No era un acto pretencioso, pero la definición que Robert Doisneau daba de una buena fotografía encajaba como horma del zapato a las suyas: Existe esa cosa misteriosa que se cuela por azar y a la que yo llamo el encanto. Esa especie de aroma surge mucho tiempo después. Hay imágenes que envejecen bien y que envejecerán cada vez mejor. Esas son las buenas fotos.
Escenarios sugerentes y personas y situaciones cotidianas que él convertía en especiales pueblan las imágenes de este fotógrafo francés que renunció seguir modas y tendencias y que trabajaba siguiendo su propio instinto, sin ningún orden establecido que pudiese poner reglas a su mirada. Tampoco le guiaban intenciones creativas preconcebidas, sino el impulso entre artístico y narrativo de convertir en interesantes ficciones instantes breves de realidad. Cámara mediante, los hacía atemporales.
A partir de mañana, la Fundación Canal acoge “La belleza de lo cotidiano”, una muestra organizada en colaboración con el Atelier Robert Doisneau y comisariada por Annette Doisneau y Francine Deroudille, ambas hijas del artista, que nos da la oportunidad de disfrutar en Madrid de algunas de sus obras emblemáticas y de otras apenas o nunca vistas.
La fecha de su nacimiento coincide con la del hundimiento del Titanic (14 de abril de 1912) y sabemos que era bastante joven, en 1929 contando con 17 años, cuando decidió dedicar su vida a la fotografía. Dos años más tarde conoció a André Vigneau, un completo artista que le facilitaría el camino a la hora de conocer a otros, pero su carrera dio cierto giro al ser contratado por la Renault. No duró mucho: la gente le interesaba bastante más que las máquinas y fue despedido dada su impuntualidad, rasgo de su perseverante libertad a la hora de coger la cámara, de una independencia que en él se daba la mano con una amabilidad y un humor que quienes lo conocieron siempre subrayan.
Diez años después de ser despedido de la Renault, en 1939, quien requirió sus servicios fue Vogue, y aquel contrato le permitió relacionarse con la alta sociedad de París, aunque más que en ellos, Doisneau gustaba de retratar a las gentes que habitaban los suburbios y a quienes paseaban a orillas del Sena, en los callejones y mercados.
Representante de la Escuela Humanista francesa y de un realismo poético que adecuó a su estilo personal, Doisneau basaba sus improvisados procesos de trabajo en la observación atenta del entorno. No le servía cualquier escena, sino aquella que le diera pie a reflejar el mundo no como es, sino como él desearía que fuera; en definitiva, su producción quería ser representación del deseo, la prueba de que existe la ternura.
Quizá ese gusto por inventar fotográficamente sueños le llevara a codearse con músicos, actores y escritores, creadores, como él, de mundos paralelos, de ilusiones. En su obra predomina la plasmación de la emoción sobre los rigores de la composición formal, y no tenía ninguna importancia que intermediara en el resultado la ficción; por eso la controversia nacida en torno a El beso de l´ Hôtel de ville no podía tener largo recorrido: aquí también sugiere emociones a través del reflejo modificado de un instante fugaz. Nada importa que el idealismo sea casi un personaje más.

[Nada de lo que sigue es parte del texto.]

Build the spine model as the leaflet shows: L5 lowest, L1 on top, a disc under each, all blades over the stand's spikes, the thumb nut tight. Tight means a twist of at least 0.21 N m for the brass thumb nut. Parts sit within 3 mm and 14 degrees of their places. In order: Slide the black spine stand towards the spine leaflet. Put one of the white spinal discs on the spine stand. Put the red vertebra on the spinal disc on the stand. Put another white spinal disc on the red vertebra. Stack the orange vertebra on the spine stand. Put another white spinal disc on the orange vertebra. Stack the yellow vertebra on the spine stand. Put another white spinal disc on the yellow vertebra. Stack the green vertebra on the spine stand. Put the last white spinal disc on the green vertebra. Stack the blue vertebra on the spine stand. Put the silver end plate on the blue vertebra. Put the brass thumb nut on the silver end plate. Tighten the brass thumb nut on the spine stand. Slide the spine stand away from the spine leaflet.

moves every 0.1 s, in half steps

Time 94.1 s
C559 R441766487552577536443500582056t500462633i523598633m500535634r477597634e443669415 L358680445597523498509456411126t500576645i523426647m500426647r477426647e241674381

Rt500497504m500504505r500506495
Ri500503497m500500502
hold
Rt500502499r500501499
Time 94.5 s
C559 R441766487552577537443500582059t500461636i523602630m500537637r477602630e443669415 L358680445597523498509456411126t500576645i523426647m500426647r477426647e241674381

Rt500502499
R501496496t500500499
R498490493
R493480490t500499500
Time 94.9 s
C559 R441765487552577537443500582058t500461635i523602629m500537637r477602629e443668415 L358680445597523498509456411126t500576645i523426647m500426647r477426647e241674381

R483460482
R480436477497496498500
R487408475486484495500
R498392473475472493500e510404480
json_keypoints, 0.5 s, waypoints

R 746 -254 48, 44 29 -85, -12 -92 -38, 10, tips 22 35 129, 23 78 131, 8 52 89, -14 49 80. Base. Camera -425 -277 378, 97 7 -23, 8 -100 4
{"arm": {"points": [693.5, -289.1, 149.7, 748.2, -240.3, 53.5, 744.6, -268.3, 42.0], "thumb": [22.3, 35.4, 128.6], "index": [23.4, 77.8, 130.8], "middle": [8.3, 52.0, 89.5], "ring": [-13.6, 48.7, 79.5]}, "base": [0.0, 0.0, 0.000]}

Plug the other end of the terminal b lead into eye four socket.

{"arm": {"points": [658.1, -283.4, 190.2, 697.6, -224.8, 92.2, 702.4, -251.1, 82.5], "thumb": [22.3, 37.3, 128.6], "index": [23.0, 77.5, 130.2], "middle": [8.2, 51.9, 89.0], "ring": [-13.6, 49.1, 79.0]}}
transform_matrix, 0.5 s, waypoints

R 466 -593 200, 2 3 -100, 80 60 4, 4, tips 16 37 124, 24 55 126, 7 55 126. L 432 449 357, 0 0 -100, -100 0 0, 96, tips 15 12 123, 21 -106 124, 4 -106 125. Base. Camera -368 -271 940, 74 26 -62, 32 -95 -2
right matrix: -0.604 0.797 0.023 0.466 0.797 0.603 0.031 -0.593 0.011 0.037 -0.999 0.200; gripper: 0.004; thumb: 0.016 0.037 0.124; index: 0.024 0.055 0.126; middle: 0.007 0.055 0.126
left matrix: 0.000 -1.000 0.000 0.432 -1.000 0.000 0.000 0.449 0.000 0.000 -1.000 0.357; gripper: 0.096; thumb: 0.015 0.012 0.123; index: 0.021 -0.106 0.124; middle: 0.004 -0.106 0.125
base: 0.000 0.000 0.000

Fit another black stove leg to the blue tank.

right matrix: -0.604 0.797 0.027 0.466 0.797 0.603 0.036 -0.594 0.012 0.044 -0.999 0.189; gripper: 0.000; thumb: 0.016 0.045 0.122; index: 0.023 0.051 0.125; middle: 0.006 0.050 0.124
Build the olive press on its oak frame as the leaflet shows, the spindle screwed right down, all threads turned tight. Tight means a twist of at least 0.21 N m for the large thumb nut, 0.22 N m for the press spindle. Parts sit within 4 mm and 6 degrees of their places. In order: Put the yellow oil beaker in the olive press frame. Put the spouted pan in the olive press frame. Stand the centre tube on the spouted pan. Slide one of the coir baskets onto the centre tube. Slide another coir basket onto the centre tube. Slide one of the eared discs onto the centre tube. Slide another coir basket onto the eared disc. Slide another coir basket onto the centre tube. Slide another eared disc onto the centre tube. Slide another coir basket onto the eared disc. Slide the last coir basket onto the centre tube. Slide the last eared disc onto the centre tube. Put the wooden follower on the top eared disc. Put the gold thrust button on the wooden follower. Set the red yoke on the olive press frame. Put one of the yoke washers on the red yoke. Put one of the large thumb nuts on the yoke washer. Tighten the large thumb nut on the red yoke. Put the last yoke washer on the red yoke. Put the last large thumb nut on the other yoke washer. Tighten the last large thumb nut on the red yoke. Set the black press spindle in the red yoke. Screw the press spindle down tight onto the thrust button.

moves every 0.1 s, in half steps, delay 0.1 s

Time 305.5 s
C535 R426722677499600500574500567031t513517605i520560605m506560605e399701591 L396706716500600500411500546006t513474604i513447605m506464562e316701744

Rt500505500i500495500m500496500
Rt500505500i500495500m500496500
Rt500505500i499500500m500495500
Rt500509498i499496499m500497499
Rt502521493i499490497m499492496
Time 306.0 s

No obstante, la reclamación de derechos de imagen de múltiples personas que aseguraban ser los protagonistas de la foto (él ganó el juicio gracias a que conservaba el resguardo del pago a dos actores) sumieron al fotógrafo en una honda depresión sus últimos años de vida. A su muerte, Cartier-Bresson le concedió uno de sus mejores homenajes al hablar de su afán por no repetirse y de su amor por todos los seres, su profunda bondad.
Al centenar largo de imágenes que podremos ver, hasta el 15 de enero, en la Fundación Canal, fechadas entre los veinte y los setenta, se suma abundante material personal (su cámara Rolleiflex, publicaciones originales…). Dos secciones estructuran la muestra: La belleza de lo cotidiano y Palm Springs; la primera consta de ochenta copias de época (buscad a Mademoiselle Anita o a Picasso retratado) y la segunda nos enseña una serie apenas conocida y concebida desde la ironía. Se trata del primer proyecto a color de Doisneau, que ya había experimentado con él desde los cuarenta pero que no se decidió a incorporarlo a su trabajo por las dudas sobre su durabilidad y por su carestía. Retrató un mundo artificial: el de los recién construidos campos de golf para jubilados americanos adinerados en el desierto de Colorado. Toda una sorpresa.